U.S. Republican presidential candidate Sen. Ted Cruz, R-Texas, arrives at a campaign event on the USS Yorktown in Mount Pleasant, South Carolina, Feb. 16, 2016. REUTERS

Republican presidential candidate Ted Cruz’s federal tax plan would require the government to slash spending significantly over the next decade in order to balance the budget, according to a Tax Policy Center report published Tuesday. Under the plan, the budget would have to account for the $8.6 trillion reduction in tax collections between 2017 and 2026 under the plan, and another $12.2 trillion over the next decade.

Federal revenue would be reduced by a fifth, according to the report. Eliminating payroll taxes would have the most substantial impact on tax revenue, resulting in around $12.2 trillion in losses. Individual income tax reductions under the plan would result in a $11.9 trillion hole in the budget, while doing away with the corporate income tax would offset the budget by $3.5 trillion.

Cruz’s plan includes a 16 percent “broad-based consumption tax,” which all businesses would be subjected to, but the revenue from the tax would only compensate for 70 percent of the cuts. Wages would not be deductible business expenses, but payments to other businesses and capital expenses would be.

Florida Sen. Marco Rubio criticized this tax at Saturday’s Republican debate, arguing that it would reduce income, while raising prices. “They don’t get the income tax break,” he said at the GOP debate in Greenville, South Carolina. “But their prices are going to be higher, because the VAT [value-added tax] is embedded in both the prices that business are charging and in the wages they pay their employees.”

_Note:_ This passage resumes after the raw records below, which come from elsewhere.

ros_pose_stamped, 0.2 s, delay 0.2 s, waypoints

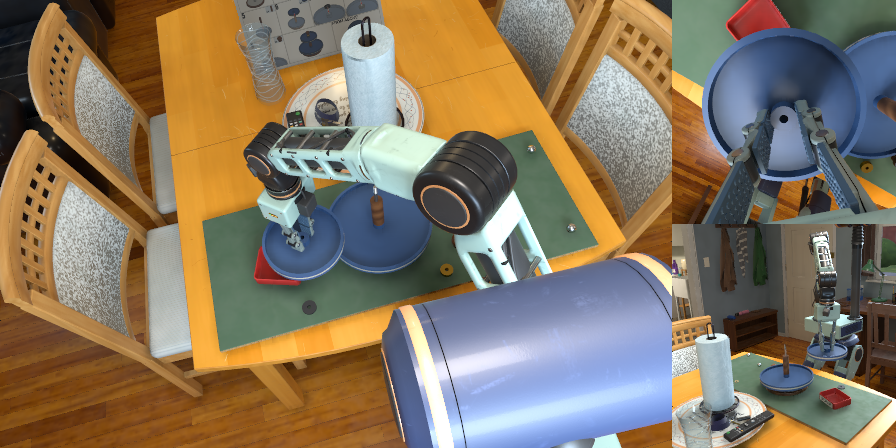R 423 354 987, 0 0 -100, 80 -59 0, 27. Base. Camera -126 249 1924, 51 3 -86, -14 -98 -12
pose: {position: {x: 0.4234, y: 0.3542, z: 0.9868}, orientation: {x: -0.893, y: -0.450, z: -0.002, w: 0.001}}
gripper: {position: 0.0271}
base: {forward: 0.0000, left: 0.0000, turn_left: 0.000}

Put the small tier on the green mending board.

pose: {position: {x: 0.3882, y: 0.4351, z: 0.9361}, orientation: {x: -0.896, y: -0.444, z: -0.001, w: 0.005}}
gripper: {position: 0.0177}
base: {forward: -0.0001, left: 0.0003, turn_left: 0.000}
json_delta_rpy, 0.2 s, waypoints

GOP Candidate Income Tax Plans | InsideGov

Under the Cruz plan, all income brackets would pay less in 2017 than they do now, the Wall Street Journal reported. Individual income tax rates would be reduced to 10 percent and exempt the first $36,000 of a family of four’s income.

“My tax plan — typical family of four — first $36,000 you earn, you pay nothing in taxes. No income taxes, no payroll taxes, no nothing,” Cruz said Saturday at the Republican debate. “Everyone pays the same simple flat 10 percent income rate. It’s flat and fair.”